2. DALI <http://wiki.ivoa.net/twiki/bin/view/IVOA/DALI>-1.1 specifies
(Section 2) that all endpoints in a service must be siblings of the
VOSI-capabilities resource (except VOSI-availability); further, DALI
<http://wiki.ivoa.net/twiki/bin/view/IVOA/DALI> also specifies that the
capabilities resource must be named /capabilities (relative to the base).

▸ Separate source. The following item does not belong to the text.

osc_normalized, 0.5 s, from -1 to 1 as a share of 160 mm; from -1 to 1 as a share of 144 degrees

3. VOSI-1.1 specifies that VOSI-capabilities must be provided with
anonymous access and such capabilities must not include a securityMethod

So, you have a base URL and a single anonymous child {baseURL}/capabilities
and all the TAP endpoints (eg sync and async query execution) have to be
siblings of that (i.e. direct children of {baseURL}). That is just a flat
list of interfaces and can't be presented as a bundle with current VOSI.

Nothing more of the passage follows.